DR. PAUL
TUDOR JONES

SERMONS

Men Wanted

Subject: Church Government, Government, Ideology, The Moral And Spiritual Rules For Building Every Social Structure, · Occasion: Nomination of Church Officers, · First Preached: 19491204 · Rating: 3

“Select out of all the people some capable, God-fearing, honest men with an aversion to improper gain,and set them over them as captains of divisions of a thousand, of a hundred, of fifty, and of ten; let them act as judges for the people.”

(Exodus 18:21)

Strange as it may seem there is one place in scripture where a father-in-law is credited with giving his son-in-law good advice. Whether or not there is any significance in the scriptural fact that this good advice originates in the father-in-law and not in the mother-in-law, we leave to sons-in-laws to decide.

But the scripture says that Jethro, the father-in-law of Moses, came to visit him in the wilderness and watched all day long as Moses, the great lawgiver, sat in court hearing the grievances of his people one against the other.
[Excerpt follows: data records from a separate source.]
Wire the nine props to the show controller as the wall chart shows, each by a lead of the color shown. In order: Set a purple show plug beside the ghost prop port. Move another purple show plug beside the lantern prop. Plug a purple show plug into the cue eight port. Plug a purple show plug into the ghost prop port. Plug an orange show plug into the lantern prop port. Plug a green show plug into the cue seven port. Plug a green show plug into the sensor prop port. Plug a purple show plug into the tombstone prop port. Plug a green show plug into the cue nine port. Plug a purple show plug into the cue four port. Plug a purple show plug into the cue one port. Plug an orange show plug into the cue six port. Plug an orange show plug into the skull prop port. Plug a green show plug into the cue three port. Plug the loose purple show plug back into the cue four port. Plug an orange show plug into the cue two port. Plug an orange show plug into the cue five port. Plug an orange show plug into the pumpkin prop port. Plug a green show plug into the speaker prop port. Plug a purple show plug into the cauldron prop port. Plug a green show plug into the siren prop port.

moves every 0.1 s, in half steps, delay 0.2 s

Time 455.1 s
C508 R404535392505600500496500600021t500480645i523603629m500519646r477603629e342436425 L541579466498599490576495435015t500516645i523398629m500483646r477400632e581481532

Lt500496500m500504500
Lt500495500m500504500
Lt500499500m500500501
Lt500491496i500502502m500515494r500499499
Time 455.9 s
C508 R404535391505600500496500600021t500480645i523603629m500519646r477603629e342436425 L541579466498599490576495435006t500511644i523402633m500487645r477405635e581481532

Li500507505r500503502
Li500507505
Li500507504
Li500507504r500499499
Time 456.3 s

With almost divine insight Moses meted out justice in each case from early morning till late evening. With patience Jethro stood by and watched the whole procedure. But, instead of praise for his son-in-law’s amazing legal talent, Jethro had only criticism.

“Moses,” he said, “ you are going to wear yourself and your people out if you continue in this practice. There are too many people, too many cases; and you have neither the strength nor the wisdom to judge and rule over this great multitude alone. Let me make a suggestion: ‘Select out of all the people some capable, God-fearing, honest men with an aversion to improper gain, and set them over them as captains of divisions of a thousand, of a hundred, of fifty, and of ten; let them act as judges of the people.” So spoke Jethro, Moses’ father in law.

And the remarkable thing about this scripture is not only that good advice should come out of the mouth of a father-in-law, but the real miracle occurs when the son-in-law accepts the good advice of his father-in-law and acts upon it.

But this unprecedented piece of advice from Moses’ father-in-law has value and importance beyond the family circle of Israel’s great deliverer. See how pertinent for us it is today as we come to a congregational meeting when we shall choose church officers.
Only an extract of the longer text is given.